太田述正コラム#10881(2019.10.24)
<関岡英之『帝国陸軍–知られざる地政学戦略–見果てぬ「防共回廊」』を読む(その1)>(2020.1.14公開)

1 始めに

 HHさん提供の表記をお送りします。
 関岡英之<(注1)>氏については、何度も取り上げた記憶はあった(コラム#827、2358、3604、3689、3927、4169、4303、4401、4599、5155、5257、6672、8102)のですが、この本自体が話題に上ったことがあった(コラム#6672)ことまでは忘れていました。

 (注1)1961年~。慶大法卒、東京銀行勤務、早大院(建築)修士。拓殖大学日本文化研究所客員教授。著書:『拒否できない日本–アメリカの日本改造が進んでいる』(2004年)、本書(2010年)、『国家の存亡 「平成の開国」が日本を亡ぼす』(2011年)、等。
https://ja.wikipedia.org/wiki/%E9%96%A2%E5%B2%A1%E8%8B%B1%E4%B9%8B

 ねこ魔人(猫魔人)さんが取り上げていたのですね。
 
2 帝国陸軍–知られざる地政学戦略–見果てぬ「防共回廊」

 「・・・ロシアは、ドルジエフというブリヤート・モンゴル人のラマ僧をラサに派遣して親露化工作を展開し、チベットへ触手を伸ばした。
 これに対抗し、英国のヤングハズバンド<(注1)>大佐が率いる遠征隊がインドからチベットに侵攻、一時ラサを占領して英蔵通商条約<(ラサ条約)>を締結したのは1904年、日露戦争のさなかだった。

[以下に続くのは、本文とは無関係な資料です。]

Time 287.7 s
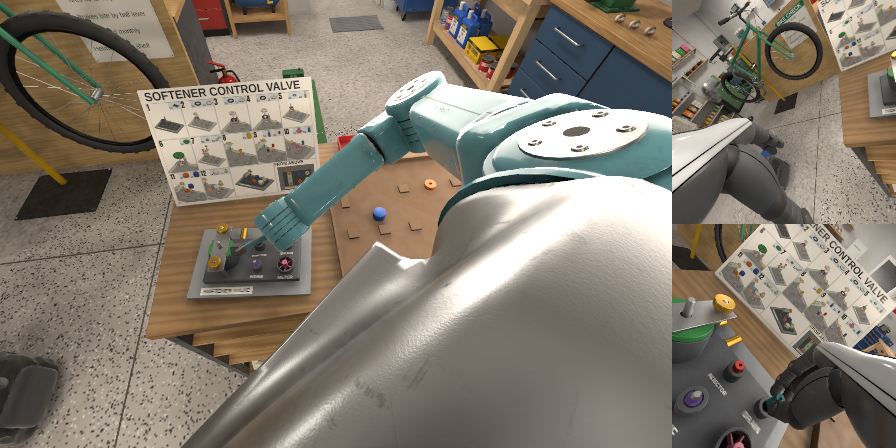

 (注1)Sir Francis Edward Younghusband(1863~1942年)。英領インド(現パキスタン)の夏の首都マリー(Murree)で生まれ、英陸士卒、陸軍に入る。英領インドで活躍。1919年になると王立地理協会の会長に就任。
 「1903年から翌年にかけて、・・・カーゾン総督の命で、・・・チベット探検に乗り出した。しかしこれはシッキム=チベット間の国境問題を解決するための、中央の指示を超えた「侵攻」[・・British expedition to Tibet・・]になってしまった 。チベット国境から100キロほど行ったギャンツェへの道中、探検隊は地元のチベット人と対立し、チベット人民兵600から700人(多くは僧侶)を虐殺する惨事へと発展した。死傷者の数には諸説あり、イギリス側の犠牲者5人に対して5000人のチベット人が殺されたとする推計もある。」
https://ja.wikipedia.org/wiki/%E3%83%95%E3%83%A9%E3%83%B3%E3%82%B7%E3%82%B9%E3%83%BB%E3%83%A4%E3%83%B3%E3%82%B0%E3%83%8F%E3%82%BA%E3%83%90%E3%83%B3%E3%83%89
https://ja.wikipedia.org/wiki/%E3%83%81%E3%83%99%E3%83%83%E3%83%88%E9%81%A0%E5%BE%81 ([]内)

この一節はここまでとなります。